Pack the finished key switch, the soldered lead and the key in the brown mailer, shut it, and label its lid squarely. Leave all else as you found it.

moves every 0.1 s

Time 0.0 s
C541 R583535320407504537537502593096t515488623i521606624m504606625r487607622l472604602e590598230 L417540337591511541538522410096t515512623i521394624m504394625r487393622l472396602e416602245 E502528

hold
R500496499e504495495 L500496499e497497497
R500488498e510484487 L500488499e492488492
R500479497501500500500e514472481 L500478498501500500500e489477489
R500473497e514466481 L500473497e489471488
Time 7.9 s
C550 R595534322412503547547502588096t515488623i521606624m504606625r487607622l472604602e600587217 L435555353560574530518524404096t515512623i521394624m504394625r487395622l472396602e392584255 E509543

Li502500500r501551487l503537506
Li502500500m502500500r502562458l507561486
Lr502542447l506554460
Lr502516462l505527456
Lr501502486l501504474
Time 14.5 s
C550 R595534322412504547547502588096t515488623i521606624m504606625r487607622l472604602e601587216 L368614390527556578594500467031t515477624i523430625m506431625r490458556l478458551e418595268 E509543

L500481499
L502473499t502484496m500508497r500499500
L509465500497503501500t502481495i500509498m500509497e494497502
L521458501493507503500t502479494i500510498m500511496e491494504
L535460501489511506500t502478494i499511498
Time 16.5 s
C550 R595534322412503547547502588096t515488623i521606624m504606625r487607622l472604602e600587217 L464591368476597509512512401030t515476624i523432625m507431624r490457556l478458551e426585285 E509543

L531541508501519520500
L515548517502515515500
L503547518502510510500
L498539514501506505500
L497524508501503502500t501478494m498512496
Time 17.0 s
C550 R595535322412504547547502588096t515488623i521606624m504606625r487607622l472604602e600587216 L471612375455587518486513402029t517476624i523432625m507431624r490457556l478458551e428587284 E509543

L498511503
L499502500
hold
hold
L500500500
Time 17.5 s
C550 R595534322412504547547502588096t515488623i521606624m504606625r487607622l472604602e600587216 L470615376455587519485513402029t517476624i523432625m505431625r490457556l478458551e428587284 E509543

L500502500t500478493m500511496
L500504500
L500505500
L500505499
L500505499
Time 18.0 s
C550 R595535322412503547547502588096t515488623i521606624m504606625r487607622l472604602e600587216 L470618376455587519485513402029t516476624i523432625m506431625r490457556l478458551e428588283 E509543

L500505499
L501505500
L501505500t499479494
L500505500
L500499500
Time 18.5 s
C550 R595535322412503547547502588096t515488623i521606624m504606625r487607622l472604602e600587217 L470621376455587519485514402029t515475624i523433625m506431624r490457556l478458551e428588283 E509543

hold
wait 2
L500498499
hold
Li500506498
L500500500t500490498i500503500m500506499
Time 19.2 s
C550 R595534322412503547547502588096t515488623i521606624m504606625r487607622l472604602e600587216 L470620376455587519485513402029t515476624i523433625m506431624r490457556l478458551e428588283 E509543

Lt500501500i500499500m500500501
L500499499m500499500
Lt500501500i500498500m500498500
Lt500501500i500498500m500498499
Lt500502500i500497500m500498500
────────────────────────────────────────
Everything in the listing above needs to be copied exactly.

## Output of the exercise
Pack the finished key switch, the soldered lead and the key in the brown mailer, shut it, and label its lid squarely. Leave all else as you found it.

moves every 0.1 s

Time 0.0 s
C541 R583535320407504537537502593096t515488623i521606624m504606625r487607622l472604602e590598230 L417540337591511541538522410096t515512623i521394624m504394625r487393622l472396602e416602245 E502528

hold
R500496499e504495495 L500496499e497497497
R500488498e510484487 L500488499e492488492
R500479497501500500500e514472481 L500478498501500500500e489477489
R500473497e514466481 L500473497e489471488
Time 7.9 s
C550 R595534322412503547547502588096t515488623i521606624m504606625r487607622l472604602e600587217 L435555353560574530518524404096t515512623i521394624m504394625r487395622l472396602e392584255 E509543

Li502500500r501551487l503537506
Li502500500m502500500r502562458l507561486
Lr502542447l506554460
Lr502516462l505527456
Lr501502486l501504474
Time 14.5 s
C550 R595534322412504547547502588096t515488623i521606624m504606625r487607622l472604602e601587216 L368614390527556578594500467031t515477624i523430625m506431625r490458556l478458551e418595268 E509543

L500481499
L502473499t502484496m500508497r500499500
L509465500497503501500t502481495i500509498m500509497e494497502
L521458501493507503500t502479494i500510498m500511496e491494504
L535460501489511506500t502478494i499511498
Time 16.5 s
C550 R595534322412503547547502588096t515488623i521606624m504606625r487607622l472604602e600587217 L464591368476597509512512401030t515476624i523432625m507431624r490457556l478458551e426585285 E509543

L531541508501519520500
L515548517502515515500
L503547518502510510500
L498539514501506505500
L497524508501503502500t501478494m498512496
Time 17.0 s
C550 R595535322412504547547502588096t515488623i521606624m504606625r487607622l472604602e600587216 L471612375455587518486513402029t517476624i523432625m507431624r490457556l478458551e428587284 E509543

L498511503
L499502500
hold
hold
L500500500
Time 17.5 s
C550 R595534322412504547547502588096t515488623i521606624m504606625r487607622l472604602e600587216 L470615376455587519485513402029t517476624i523432625m505431625r490457556l478458551e428587284 E509543

L500502500t500478493m500511496
L500504500
L500505500
L500505499
L500505499
Time 18.0 s
C550 R595535322412503547547502588096t515488623i521606624m504606625r487607622l472604602e600587216 L470618376455587519485513402029t516476624i523432625m506431625r490457556l478458551e428588283 E509543

L500505499
L501505500
L501505500t499479494
L500505500
L500499500
Time 18.5 s
C550 R595535322412503547547502588096t515488623i521606624m504606625r487607622l472604602e600587217 L470621376455587519485514402029t515475624i523433625m506431624r490457556l478458551e428588283 E509543

hold
wait 2
L500498499
hold
Li500506498
L500500500t500490498i500503500m500506499
Time 19.2 s
C550 R595534322412503547547502588096t515488623i521606624m504606625r487607622l472604602e600587216 L470620376455587519485513402029t515476624i523433625m506431624r490457556l478458551e428588283 E509543

Lt500501500i500499500m500500501
L500499499m500499500
Lt500501500i500498500m500498500
Lt500501500i500498500m500498499
Lt500502500i500497500m500498500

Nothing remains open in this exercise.